One way to extend Cauchy theorem is based on diagonal similarity. Let A and B be two matrices in ${\u2102}^{n\times n}$. Then A is diagonally similar to B if there exists a nonsingular diagonal matrix $D\in {\u2102}^{n\times n}$ such that $B={D}^{-1}AD$. Clearly, if A is diagonally similar to B then every principal submatrix of A is diagonally similar to the corresponding principal submatrix of B. Therefore, since similarity transformations preserve eigenvalues, Cauchy interlacing theorem applies to any matrix which is diagonally similar to Hermitian matrix. Let us consider for example a tridiagonal matrix, $T=\left({t}_{ij}\right)\in {\mathbb{R}}^{n\times n}$ , such that

${t}_{i,i+1}\ast {t}_{i+1,i}>0\text{\hspace{0.17em}}\text{\hspace{0.17em}}\text{\hspace{0.05em}}\text{\hspace{0.05em}}\text{for}\text{\hspace{0.17em}}\text{\hspace{0.05em}}i=1,\cdots ,n-1.$ (3.10)

Then it is easy to verify that T is diagonally similar to a tridiagonal symmetric matrix, which means that Cauchy theorem holds for T. However, in the general case, when given an arbitrary matrix, the question of whether this matrix is diagonally similar to some (unknown) Hermitian matrix is not easy to answer.

A second extension regards the following matrices.

Definition 2 A matrix $N\in {\u2102}^{n\times n}$ is called Transformed-Hermitian, or T-H in brief, if it has the form

$N=\alpha H+\beta I,$ (3.11)

where $\alpha $ and $\beta $ are complex numbers and H Hermitian.

An equivalent way to write (3.11) is

$N={\text{e}}^{i\theta}H+\gamma I,$ (3.12)

where $\theta $ is a real number, $\gamma $ a complex number, and H Hermitian.
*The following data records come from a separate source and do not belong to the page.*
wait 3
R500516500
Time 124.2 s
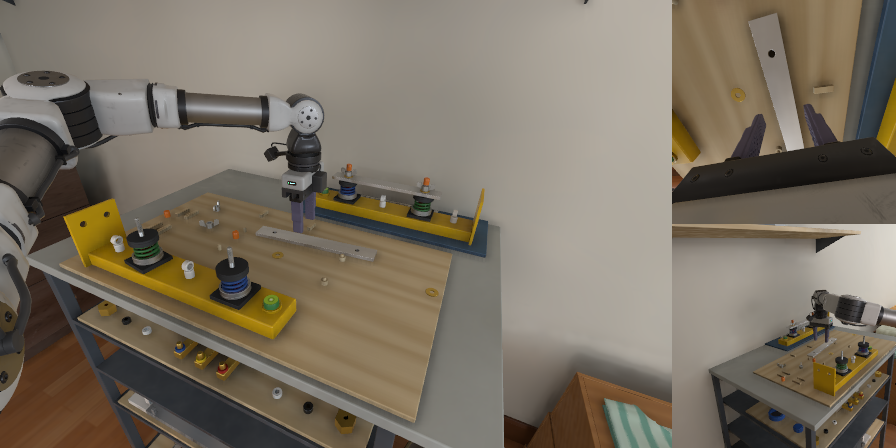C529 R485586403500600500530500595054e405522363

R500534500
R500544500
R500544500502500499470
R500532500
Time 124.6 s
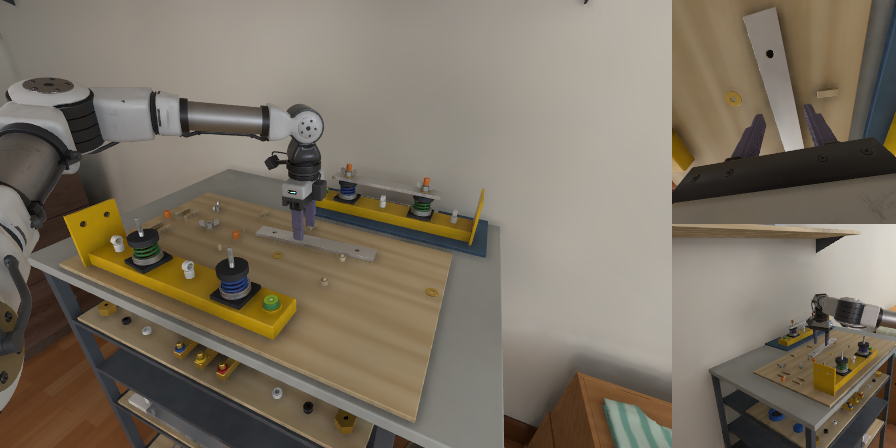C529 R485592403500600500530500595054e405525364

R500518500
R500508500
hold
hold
Observe that the eigenvalues of a T-H matrix lie on some line in the complex plane. This shows that the Cauchy-Poincaré interlacing theorems can be extended to T-H matrices: In this case, the interlacing relations take place on the relevant line.

It is also easy to verify that any T-H matrix is normal, and that any normal matrix whose eigenvalues lie on a line in the complex plane is a T-H matrix. Another feature that characterizes T-H matrices is that they have the normal embedding property which is defined as follows.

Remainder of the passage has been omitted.